Adult child's home is not clean, do I say something?

Anonymous
Anonymous wrote:
Anonymous wrote:Adult child is single and in their 30s so no partner or kids to keep up with. Home is small so not a huge job. Child was raised in a home that was always kept neat and was cleaned regularly by parents with children helping. My home is currently kept neat and clean so that's what adult child sees when they visit.

When I visit adult child their home is basically neat but bathroom is not cleaned well and kitchen is kind of sketchy too.

Do I say something? So far I have not, ever. I want to maintain the good relationship I have with adult child and do not want to introduce conflict.

Still, it bothers me.

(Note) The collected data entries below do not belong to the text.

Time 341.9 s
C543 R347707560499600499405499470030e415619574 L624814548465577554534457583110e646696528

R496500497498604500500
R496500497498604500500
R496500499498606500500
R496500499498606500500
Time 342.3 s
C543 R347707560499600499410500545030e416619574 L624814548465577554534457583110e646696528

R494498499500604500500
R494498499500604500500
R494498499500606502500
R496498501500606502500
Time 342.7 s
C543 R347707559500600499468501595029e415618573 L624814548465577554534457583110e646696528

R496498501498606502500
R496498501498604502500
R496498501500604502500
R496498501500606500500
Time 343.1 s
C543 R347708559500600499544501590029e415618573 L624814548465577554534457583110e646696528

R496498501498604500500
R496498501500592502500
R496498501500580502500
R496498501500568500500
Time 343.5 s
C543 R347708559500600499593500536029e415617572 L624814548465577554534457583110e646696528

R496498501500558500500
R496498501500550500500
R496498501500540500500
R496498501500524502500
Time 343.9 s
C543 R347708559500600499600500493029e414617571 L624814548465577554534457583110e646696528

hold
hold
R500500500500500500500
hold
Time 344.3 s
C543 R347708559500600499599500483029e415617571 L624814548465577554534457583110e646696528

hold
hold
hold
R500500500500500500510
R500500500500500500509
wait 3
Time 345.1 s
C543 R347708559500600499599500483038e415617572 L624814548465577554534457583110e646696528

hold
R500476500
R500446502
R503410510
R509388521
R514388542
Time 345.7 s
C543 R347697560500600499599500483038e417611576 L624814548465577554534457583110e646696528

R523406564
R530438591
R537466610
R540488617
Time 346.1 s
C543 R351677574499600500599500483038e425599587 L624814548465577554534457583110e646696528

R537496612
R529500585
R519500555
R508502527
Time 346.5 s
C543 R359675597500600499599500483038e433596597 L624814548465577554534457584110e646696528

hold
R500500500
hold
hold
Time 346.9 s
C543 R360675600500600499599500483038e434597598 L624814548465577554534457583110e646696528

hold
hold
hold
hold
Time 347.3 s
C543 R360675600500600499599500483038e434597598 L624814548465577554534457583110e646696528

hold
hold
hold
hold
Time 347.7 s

I don't like a non-clean bathroom.


Hmm, tell them to hire cleaners once a month for scrubbing and destabilizing and dusting. One person with no pets should be generating tons of dirt. And you seem day they don’t have clutter or untidyiness


Nope! A parent has no standing to tell an adult child how to spend their money. How presumptuous!
Anonymous
Anonymous wrote:Adult child IS the same as a friend

imo, that's the approach you want.


So, I'm guessing you aren't the "generational wealth" poster
Anonymous
I’m glad you aren’t going to say anything. Nothing will ever be clean enough for my mother. Ever. I’m 45 and have regular cleaners plus I clean. We have kids and she will find one crumb in the silverware tray and comment how she could never live in a dirty kitchen and how it takes one second to keep things clean… just this week she called to ask me when and how often I cleaned the inside and outside of all my windows since she does hers regularly. She hasn’t been to my house in two years so don’t know what this was on her mind.
Anonymous
When I was pregnant (ended up being a week from giving birth a month early) our in-laws came to visit. In the best of times our studio was a disaster and we just weren’t ready. My fIl said something about how we didn’t do the laundry and clean before they arrived. He said “heard of a hamper?” Not appreciated. My MIL said “would you like help?” She then parked me on a chair while she held up things and said “keep or chuck?”, sent my husband to the laundry room to wash all the “keeps”’, ironed my ironing pile, and folded / hung my laundry. It was the most amazing gift of service.

I’ve realized I know how to clean (like scrub a floor / tub / toilet / counter; vacuum, wash a window…) but I really don’t know how to organize. I’ve hired organizers and that’s really helped.

Maybe your child - as others have said - doesn’t know how to clean?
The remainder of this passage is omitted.